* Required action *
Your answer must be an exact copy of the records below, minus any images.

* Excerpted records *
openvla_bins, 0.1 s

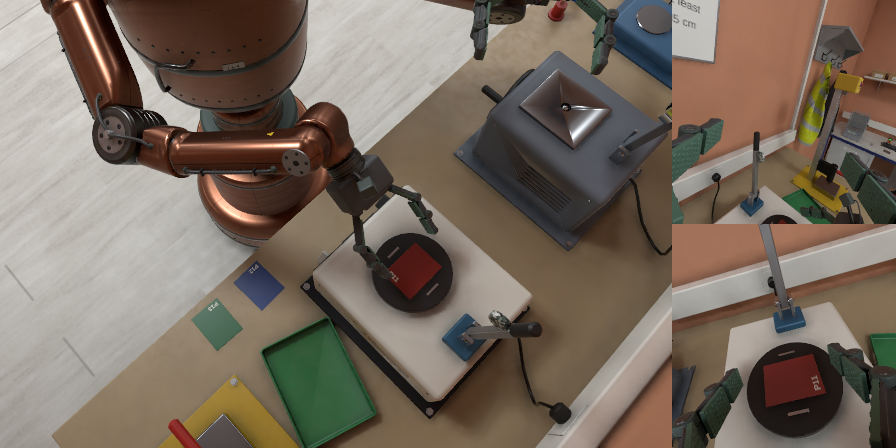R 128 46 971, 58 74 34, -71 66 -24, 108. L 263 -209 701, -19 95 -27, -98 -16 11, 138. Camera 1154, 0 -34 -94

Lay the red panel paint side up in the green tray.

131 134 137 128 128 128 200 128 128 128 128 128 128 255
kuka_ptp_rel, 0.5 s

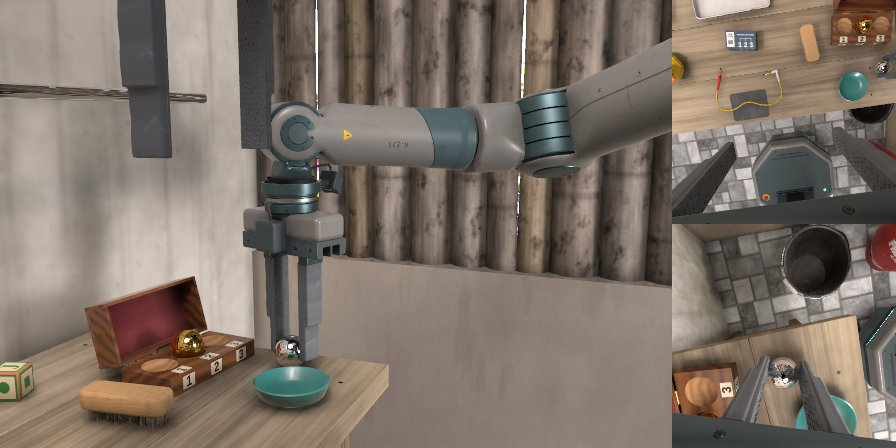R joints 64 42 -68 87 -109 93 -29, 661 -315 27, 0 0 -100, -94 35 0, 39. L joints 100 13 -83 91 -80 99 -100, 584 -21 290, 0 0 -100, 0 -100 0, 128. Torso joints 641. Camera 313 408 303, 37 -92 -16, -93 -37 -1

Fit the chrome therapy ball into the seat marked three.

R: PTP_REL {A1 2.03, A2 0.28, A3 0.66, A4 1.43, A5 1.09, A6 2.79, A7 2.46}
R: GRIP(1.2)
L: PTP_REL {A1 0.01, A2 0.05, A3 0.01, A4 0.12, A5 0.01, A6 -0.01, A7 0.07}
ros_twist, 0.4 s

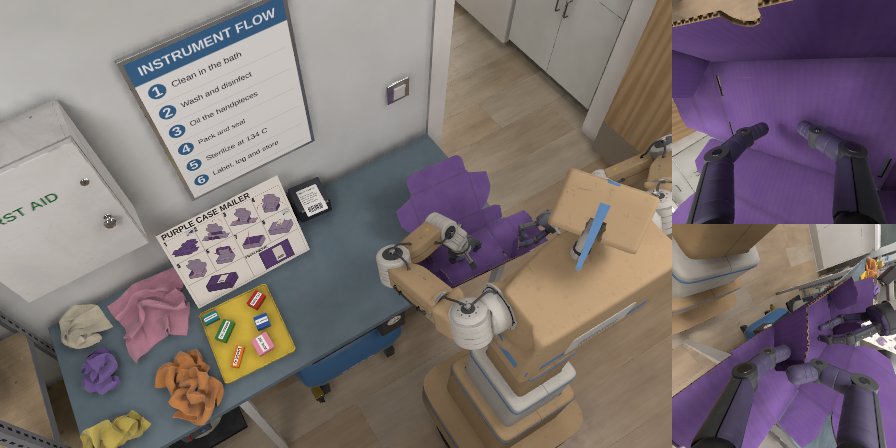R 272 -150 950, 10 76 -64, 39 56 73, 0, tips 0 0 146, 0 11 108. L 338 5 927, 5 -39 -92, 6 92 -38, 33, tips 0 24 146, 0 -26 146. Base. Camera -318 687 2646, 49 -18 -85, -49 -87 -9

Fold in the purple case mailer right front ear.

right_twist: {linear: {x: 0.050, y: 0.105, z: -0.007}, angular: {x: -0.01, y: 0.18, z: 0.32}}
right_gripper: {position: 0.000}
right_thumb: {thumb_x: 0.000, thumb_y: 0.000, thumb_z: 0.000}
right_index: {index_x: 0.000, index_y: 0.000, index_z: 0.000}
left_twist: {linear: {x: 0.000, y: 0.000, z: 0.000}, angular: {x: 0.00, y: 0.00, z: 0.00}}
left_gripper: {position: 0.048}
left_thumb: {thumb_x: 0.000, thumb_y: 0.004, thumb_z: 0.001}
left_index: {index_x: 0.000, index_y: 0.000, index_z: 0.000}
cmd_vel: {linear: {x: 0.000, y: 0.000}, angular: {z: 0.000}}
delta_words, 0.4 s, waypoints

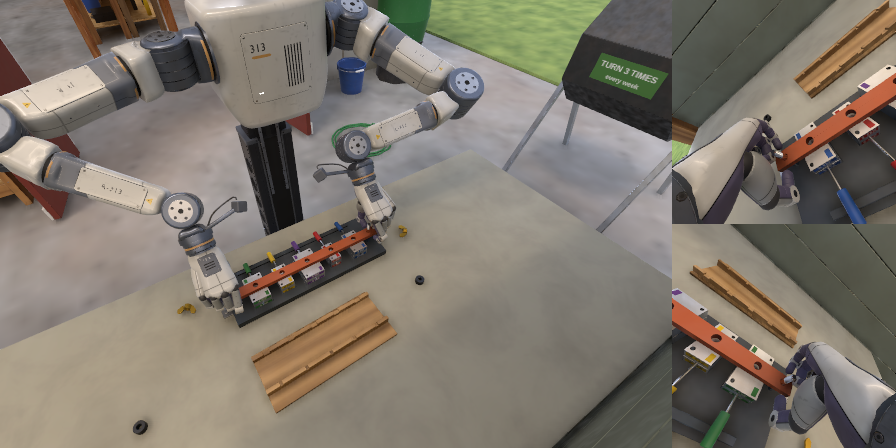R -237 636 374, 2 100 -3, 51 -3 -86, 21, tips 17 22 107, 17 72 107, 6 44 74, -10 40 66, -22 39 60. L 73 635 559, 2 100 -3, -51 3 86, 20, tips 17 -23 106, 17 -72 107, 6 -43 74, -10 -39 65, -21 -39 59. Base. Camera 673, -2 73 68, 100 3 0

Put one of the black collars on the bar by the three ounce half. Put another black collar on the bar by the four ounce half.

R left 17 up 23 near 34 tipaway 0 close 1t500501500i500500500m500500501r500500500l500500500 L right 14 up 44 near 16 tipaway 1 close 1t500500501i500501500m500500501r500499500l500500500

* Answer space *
openvla_bins, 0.1 s

R 128 46 971, 58 74 34, -71 66 -24, 108. L 263 -209 701, -19 95 -27, -98 -16 11, 138. Camera 1154, 0 -34 -94

Lay the red panel paint side up in the green tray.

131 134 137 128 128 128 200 128 128 128 128 128 128 255
kuka_ptp_rel, 0.5 s

R joints 64 42 -68 87 -109 93 -29, 661 -315 27, 0 0 -100, -94 35 0, 39. L joints 100 13 -83 91 -80 99 -100, 584 -21 290, 0 0 -100, 0 -100 0, 128. Torso joints 641. Camera 313 408 303, 37 -92 -16, -93 -37 -1

Fit the chrome therapy ball into the seat marked three.

R: PTP_REL {A1 2.03, A2 0.28, A3 0.66, A4 1.43, A5 1.09, A6 2.79, A7 2.46}
R: GRIP(1.2)
L: PTP_REL {A1 0.01, A2 0.05, A3 0.01, A4 0.12, A5 0.01, A6 -0.01, A7 0.07}
ros_twist, 0.4 s

R 272 -150 950, 10 76 -64, 39 56 73, 0, tips 0 0 146, 0 11 108. L 338 5 927, 5 -39 -92, 6 92 -38, 33, tips 0 24 146, 0 -26 146. Base. Camera -318 687 2646, 49 -18 -85, -49 -87 -9

Fold in the purple case mailer right front ear.

right_twist: {linear: {x: 0.050, y: 0.105, z: -0.007}, angular: {x: -0.01, y: 0.18, z: 0.32}}
right_gripper: {position: 0.000}
right_thumb: {thumb_x: 0.000, thumb_y: 0.000, thumb_z: 0.000}
right_index: {index_x: 0.000, index_y: 0.000, index_z: 0.000}
left_twist: {linear: {x: 0.000, y: 0.000, z: 0.000}, angular: {x: 0.00, y: 0.00, z: 0.00}}
left_gripper: {position: 0.048}
left_thumb: {thumb_x: 0.000, thumb_y: 0.004, thumb_z: 0.001}
left_index: {index_x: 0.000, index_y: 0.000, index_z: 0.000}
cmd_vel: {linear: {x: 0.000, y: 0.000}, angular: {z: 0.000}}
delta_words, 0.4 s, waypoints

R -237 636 374, 2 100 -3, 51 -3 -86, 21, tips 17 22 107, 17 72 107, 6 44 74, -10 40 66, -22 39 60. L 73 635 559, 2 100 -3, -51 3 86, 20, tips 17 -23 106, 17 -72 107, 6 -43 74, -10 -39 65, -21 -39 59. Base. Camera 673, -2 73 68, 100 3 0

Put one of the black collars on the bar by the three ounce half. Put another black collar on the bar by the four ounce half.

R left 17 up 23 near 34 tipaway 0 close 1t500501500i500500500m500500501r500500500l500500500 L right 14 up 44 near 16 tipaway 1 close 1t500500501i500501500m500500501r500499500l500500500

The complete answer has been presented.